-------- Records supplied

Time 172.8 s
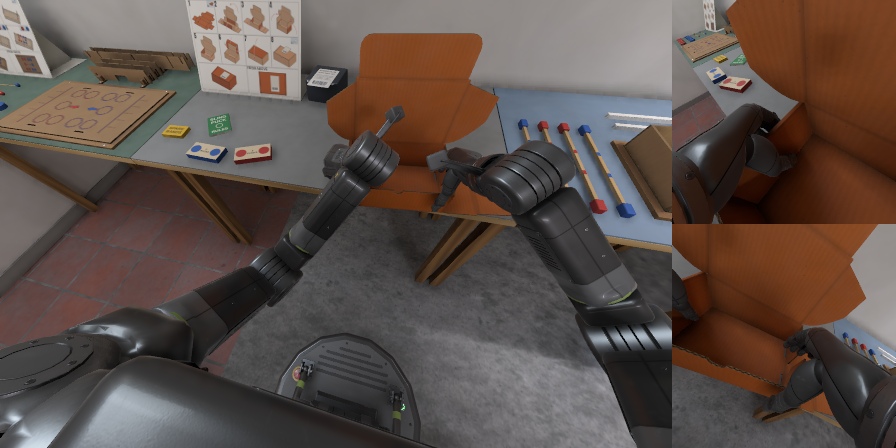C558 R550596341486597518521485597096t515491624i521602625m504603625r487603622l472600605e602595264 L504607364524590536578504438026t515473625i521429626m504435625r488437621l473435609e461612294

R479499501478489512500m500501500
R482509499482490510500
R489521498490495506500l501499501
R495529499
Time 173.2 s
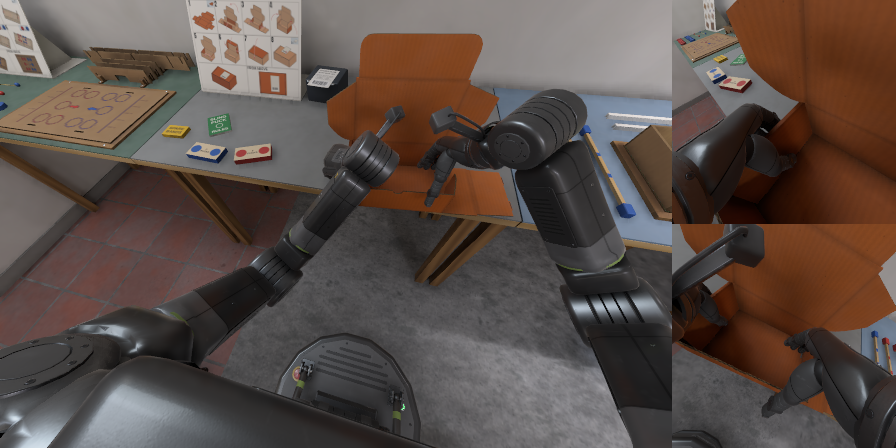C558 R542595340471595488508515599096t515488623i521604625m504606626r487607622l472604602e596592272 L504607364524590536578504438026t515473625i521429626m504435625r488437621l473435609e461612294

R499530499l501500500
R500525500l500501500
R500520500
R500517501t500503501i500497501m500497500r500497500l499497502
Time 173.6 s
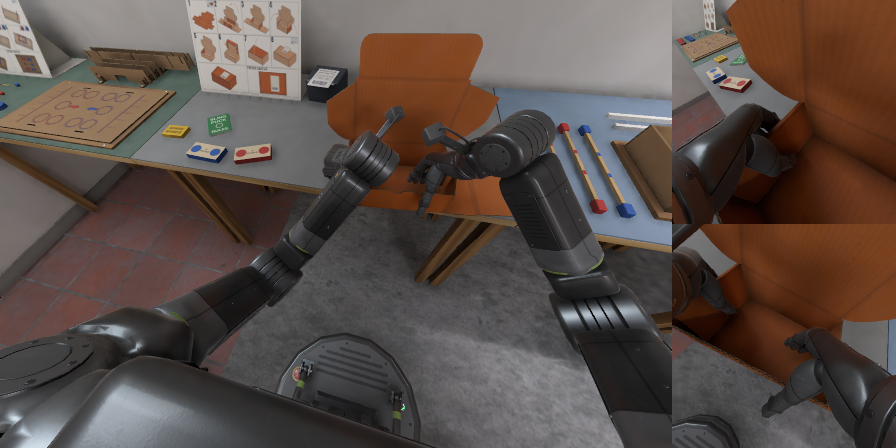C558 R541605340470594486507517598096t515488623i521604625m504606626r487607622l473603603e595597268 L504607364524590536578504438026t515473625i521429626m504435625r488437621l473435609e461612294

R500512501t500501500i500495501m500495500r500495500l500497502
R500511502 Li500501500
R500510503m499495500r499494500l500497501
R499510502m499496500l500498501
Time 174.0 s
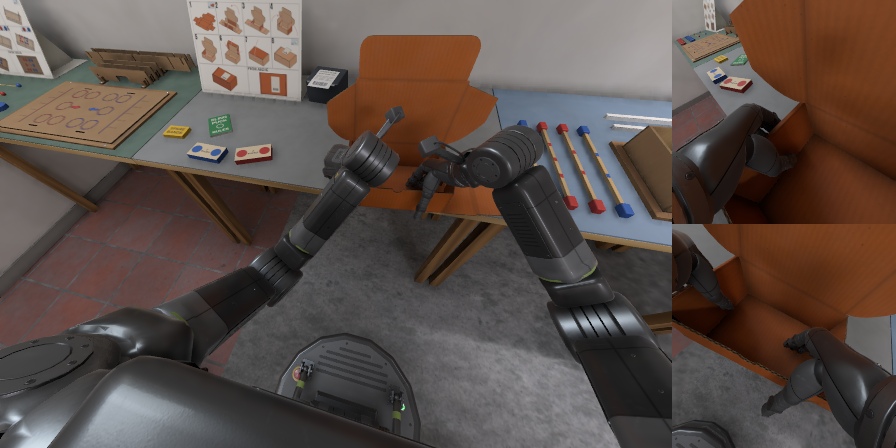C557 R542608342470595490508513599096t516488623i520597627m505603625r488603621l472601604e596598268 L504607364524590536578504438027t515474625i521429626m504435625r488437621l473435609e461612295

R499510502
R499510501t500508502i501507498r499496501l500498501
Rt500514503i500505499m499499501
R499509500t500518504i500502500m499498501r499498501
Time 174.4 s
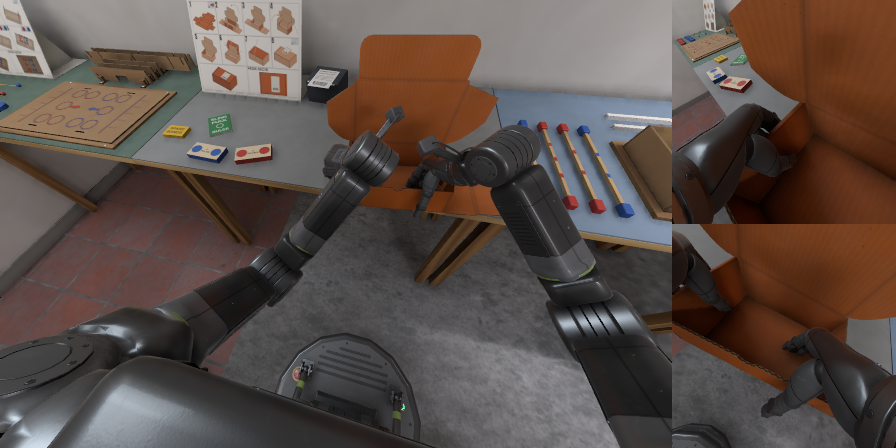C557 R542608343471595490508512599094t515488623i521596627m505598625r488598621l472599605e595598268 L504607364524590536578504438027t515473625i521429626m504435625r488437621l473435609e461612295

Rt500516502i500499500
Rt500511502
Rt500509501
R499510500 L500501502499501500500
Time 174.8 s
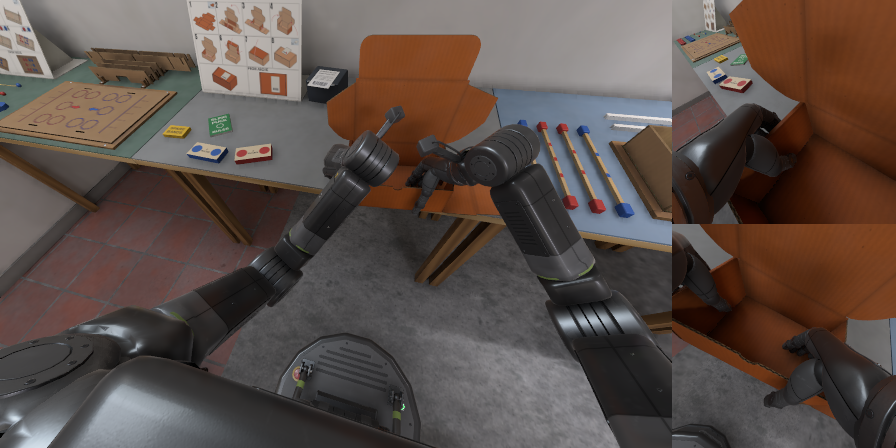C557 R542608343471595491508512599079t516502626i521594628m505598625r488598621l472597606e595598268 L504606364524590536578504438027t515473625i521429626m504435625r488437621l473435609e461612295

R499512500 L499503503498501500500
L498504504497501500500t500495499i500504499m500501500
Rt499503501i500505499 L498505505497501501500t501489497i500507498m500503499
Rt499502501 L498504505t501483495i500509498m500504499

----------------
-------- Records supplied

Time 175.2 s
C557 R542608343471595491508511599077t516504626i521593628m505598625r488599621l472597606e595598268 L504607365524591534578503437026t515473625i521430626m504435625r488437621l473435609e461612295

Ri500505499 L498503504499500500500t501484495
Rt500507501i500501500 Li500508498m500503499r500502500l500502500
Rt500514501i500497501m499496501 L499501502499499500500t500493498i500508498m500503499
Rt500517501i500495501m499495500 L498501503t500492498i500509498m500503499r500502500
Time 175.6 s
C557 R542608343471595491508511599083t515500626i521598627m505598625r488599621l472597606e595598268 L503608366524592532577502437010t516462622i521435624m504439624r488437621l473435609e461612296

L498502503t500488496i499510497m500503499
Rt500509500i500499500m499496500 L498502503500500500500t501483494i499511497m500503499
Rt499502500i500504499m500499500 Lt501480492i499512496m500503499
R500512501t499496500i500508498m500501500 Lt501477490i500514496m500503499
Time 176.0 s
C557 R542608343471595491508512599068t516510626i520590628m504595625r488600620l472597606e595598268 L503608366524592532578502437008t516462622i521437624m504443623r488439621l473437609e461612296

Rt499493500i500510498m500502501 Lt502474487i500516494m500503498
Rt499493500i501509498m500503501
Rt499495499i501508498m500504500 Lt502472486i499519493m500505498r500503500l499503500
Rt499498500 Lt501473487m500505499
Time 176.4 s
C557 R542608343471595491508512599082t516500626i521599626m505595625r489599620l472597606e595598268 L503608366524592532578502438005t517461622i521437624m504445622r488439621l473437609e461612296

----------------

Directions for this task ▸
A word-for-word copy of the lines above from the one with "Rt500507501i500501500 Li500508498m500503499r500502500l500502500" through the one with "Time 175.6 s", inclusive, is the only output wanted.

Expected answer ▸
Rt500507501i500501500 Li500508498m500503499r500502500l500502500
Rt500514501i500497501m499496501 L499501502499499500500t500493498i500508498m500503499
Rt500517501i500495501m499495500 L498501503t500492498i500509498m500503499r500502500
Time 175.6 s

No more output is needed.